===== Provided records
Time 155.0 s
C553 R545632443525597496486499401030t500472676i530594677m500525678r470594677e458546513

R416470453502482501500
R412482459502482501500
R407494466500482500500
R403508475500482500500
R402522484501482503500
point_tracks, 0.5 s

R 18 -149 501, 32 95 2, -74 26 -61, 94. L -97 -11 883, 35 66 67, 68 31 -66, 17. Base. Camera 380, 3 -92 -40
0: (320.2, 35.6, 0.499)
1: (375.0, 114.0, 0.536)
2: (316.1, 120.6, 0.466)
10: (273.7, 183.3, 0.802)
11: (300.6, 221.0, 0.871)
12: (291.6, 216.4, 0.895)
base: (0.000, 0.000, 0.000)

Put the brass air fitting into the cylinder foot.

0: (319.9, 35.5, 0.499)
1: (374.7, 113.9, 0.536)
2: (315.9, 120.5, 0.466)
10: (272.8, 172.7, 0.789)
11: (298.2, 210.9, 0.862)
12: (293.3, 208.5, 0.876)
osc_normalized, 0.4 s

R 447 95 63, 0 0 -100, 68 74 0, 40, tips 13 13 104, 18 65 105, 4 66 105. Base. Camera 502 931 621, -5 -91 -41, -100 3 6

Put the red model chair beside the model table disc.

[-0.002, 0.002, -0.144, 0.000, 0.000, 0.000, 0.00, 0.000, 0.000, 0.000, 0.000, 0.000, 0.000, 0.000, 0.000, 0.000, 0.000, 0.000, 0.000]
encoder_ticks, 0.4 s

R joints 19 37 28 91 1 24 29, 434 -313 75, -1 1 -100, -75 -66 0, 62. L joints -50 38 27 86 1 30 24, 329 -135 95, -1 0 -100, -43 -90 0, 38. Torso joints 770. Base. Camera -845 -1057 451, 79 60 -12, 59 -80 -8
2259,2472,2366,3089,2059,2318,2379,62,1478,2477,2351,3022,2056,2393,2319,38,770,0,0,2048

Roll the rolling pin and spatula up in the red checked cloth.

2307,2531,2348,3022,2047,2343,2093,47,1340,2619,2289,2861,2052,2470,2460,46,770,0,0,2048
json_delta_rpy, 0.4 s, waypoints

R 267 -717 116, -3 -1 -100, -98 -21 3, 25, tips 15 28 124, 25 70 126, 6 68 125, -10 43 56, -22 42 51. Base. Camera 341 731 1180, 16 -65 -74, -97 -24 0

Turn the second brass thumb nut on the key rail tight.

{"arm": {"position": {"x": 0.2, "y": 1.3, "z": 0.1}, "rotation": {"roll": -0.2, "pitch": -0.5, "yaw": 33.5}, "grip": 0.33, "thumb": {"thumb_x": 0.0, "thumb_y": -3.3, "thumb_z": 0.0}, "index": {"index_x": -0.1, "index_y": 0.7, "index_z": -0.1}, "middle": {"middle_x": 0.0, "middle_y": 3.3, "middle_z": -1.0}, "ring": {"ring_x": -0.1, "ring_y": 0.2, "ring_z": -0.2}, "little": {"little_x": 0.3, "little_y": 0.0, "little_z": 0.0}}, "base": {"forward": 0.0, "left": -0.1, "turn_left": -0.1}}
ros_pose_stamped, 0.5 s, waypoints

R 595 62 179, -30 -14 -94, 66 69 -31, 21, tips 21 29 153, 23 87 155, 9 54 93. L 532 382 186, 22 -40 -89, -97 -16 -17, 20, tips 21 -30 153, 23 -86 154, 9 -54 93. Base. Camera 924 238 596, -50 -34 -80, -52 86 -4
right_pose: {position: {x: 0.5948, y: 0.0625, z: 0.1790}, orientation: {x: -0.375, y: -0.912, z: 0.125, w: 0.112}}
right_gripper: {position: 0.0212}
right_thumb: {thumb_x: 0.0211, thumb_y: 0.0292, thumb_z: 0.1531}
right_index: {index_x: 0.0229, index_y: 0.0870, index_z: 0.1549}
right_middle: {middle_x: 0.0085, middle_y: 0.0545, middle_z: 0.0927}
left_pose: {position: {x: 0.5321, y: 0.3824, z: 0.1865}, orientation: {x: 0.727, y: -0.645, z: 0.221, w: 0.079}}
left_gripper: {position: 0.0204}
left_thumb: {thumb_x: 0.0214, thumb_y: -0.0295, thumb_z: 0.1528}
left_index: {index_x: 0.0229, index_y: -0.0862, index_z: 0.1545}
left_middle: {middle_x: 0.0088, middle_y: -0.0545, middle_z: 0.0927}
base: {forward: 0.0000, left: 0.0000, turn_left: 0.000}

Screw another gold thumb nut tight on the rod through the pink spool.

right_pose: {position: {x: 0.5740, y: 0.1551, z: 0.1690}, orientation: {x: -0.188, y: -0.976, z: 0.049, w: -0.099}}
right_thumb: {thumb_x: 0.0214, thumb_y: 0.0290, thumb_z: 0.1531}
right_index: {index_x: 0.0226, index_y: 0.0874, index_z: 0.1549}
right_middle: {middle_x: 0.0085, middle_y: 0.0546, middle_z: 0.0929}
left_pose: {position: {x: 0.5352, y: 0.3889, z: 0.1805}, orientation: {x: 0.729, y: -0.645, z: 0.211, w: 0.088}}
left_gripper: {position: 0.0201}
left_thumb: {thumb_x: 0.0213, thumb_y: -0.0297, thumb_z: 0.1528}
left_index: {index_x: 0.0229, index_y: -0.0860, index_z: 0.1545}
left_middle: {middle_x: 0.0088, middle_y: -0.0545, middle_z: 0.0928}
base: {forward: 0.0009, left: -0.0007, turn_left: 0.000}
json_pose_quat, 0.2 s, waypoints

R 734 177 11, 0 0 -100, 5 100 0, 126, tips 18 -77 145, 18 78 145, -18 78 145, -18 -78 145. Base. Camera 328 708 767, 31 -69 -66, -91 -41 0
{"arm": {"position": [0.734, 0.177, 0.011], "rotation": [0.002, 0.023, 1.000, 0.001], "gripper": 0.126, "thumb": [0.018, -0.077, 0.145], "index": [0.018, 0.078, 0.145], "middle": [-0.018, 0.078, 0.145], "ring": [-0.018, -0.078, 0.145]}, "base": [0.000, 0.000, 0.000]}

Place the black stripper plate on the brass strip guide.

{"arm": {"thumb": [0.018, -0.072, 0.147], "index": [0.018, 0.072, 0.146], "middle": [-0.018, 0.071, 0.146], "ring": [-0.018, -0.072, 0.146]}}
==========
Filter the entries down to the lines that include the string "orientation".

right_pose: {position: {x: 0.5948, y: 0.0625, z: 0.1790}, orientation: {x: -0.375, y: -0.912, z: 0.125, w: 0.112}}
left_pose: {position: {x: 0.5321, y: 0.3824, z: 0.1865}, orientation: {x: 0.727, y: -0.645, z: 0.221, w: 0.079}}
right_pose: {position: {x: 0.5740, y: 0.1551, z: 0.1690}, orientation: {x: -0.188, y: -0.976, z: 0.049, w: -0.099}}
left_pose: {position: {x: 0.5352, y: 0.3889, z: 0.1805}, orientation: {x: 0.729, y: -0.645, z: 0.211, w: 0.088}}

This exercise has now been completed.